Member of the Tennessee House of Representatives from the 13th district
- Incumbent
- Assumed office January 10, 2023
- Preceded by: Gloria Johnson (redistricting)

Personal details
- Born: May 23, 1985 (age 41)
- Party: Republican
- Education: Lipscomb University (BA) University of Memphis (JD)
- Website: House website

= Robert Stevens (Tennessee politician) =

American politician and attorney

Robert Stevens (born May 23, 1985) is an American attorney and politician serving as a member of the Tennessee House of Representatives from the 13th district. A member of the Republican Party, he took office in January 2023. Before his election to the state legislature, Stevens served on the Rutherford County Commission from 2010 to 2022.

==Early life, education, and legal career==

Stevens graduated from Middle Tennessee Christian School in 2003. He earned a bachelor's degree in political science from Lipscomb University in 2006 and a Juris Doctor from the University of Memphis in 2009. He works as an attorney in Smyrna, Tennessee.

==Political career==

===Rutherford County Commission===

Stevens was elected to the Rutherford County Commission in 2010. He served three four-year terms before leaving the commission in August 2022.

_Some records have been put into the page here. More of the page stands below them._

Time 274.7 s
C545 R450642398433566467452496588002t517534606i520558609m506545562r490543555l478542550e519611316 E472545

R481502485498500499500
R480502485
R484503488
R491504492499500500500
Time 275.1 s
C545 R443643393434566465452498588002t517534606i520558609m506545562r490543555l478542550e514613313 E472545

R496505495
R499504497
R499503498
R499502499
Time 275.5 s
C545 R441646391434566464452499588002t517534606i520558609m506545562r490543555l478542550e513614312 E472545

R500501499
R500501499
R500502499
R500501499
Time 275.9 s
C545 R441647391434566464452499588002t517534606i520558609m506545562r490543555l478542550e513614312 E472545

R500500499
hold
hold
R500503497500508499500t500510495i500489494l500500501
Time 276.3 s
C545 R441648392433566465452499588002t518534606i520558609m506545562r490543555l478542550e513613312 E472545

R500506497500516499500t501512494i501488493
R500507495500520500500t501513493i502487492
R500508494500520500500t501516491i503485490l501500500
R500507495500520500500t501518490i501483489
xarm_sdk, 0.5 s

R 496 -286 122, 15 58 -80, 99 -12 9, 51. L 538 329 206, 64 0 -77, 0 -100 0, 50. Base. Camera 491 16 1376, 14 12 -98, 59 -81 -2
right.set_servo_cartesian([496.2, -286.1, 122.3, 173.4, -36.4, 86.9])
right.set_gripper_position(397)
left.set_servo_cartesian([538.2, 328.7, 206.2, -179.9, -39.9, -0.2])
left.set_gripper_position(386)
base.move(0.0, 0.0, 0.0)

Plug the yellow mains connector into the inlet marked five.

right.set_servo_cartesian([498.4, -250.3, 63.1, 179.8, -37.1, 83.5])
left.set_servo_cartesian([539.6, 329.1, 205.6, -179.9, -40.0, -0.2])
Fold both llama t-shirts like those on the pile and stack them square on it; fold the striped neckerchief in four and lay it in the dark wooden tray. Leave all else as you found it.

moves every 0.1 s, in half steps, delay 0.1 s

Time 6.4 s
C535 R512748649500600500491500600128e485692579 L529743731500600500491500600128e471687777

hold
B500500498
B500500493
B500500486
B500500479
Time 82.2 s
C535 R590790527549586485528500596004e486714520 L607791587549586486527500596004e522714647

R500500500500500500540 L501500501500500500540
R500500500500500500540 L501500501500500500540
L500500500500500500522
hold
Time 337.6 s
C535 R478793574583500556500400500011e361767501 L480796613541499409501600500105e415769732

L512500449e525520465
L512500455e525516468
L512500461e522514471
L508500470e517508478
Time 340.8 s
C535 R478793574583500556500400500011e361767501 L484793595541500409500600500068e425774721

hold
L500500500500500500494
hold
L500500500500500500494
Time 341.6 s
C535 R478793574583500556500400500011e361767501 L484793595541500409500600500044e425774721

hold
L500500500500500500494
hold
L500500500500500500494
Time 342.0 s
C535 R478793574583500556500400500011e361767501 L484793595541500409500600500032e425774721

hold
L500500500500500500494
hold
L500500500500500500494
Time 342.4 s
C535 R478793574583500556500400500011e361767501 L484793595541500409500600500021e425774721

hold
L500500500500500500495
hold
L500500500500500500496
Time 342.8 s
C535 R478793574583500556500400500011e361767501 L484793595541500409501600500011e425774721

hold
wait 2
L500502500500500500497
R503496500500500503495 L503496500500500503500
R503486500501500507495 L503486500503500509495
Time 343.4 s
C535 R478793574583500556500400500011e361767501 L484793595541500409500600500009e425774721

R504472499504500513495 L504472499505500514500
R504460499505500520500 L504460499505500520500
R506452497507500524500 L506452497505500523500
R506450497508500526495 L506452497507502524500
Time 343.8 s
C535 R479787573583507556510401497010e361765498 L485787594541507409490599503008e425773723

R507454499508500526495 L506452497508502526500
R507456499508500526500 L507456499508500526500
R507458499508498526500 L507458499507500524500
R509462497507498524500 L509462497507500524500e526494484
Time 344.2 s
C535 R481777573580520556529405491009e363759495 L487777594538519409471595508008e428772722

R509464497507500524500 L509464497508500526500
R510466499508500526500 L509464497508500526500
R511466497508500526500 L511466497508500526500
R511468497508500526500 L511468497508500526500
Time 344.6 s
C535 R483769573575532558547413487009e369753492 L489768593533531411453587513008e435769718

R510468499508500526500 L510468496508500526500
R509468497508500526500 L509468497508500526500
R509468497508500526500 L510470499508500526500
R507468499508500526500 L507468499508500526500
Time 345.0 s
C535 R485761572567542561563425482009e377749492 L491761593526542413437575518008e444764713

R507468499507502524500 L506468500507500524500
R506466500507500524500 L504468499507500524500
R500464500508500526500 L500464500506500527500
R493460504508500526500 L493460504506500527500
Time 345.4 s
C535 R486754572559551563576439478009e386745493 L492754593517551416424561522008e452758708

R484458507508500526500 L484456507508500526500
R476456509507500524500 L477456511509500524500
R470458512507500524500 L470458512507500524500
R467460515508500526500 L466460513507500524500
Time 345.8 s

===Tennessee House of Representatives===

Stevens ran for the Tennessee House of Representatives in 2022. In the general election, he defeated Democratic nominee Jeff Crum, receiving 8,672 votes to Crum's 5,311. Stevens was sworn into office on January 10, 2023.

On April 6, 2023, Stevens voted in favor of resolutions to expel Democratic representatives Justin Jones, Gloria Johnson, and Justin J. Pearson following their participation in a protest on the House floor calling for gun-control legislation after the 2023 Nashville school shooting. The House voted 72–25 to expel Jones and 69–26 to expel Pearson. The resolution to expel Johnson received a 65–30 vote, one vote short of the two-thirds majority required for expulsion.

Stevens was reelected in 2024, defeating Democratic nominee Jonathan Yancey with 16,210 votes to Yancey's 10,859.

During the 114th General Assembly, Stevens has served on the House Education, Private Acts, and Transportation committees and the Higher Education Subcommittee.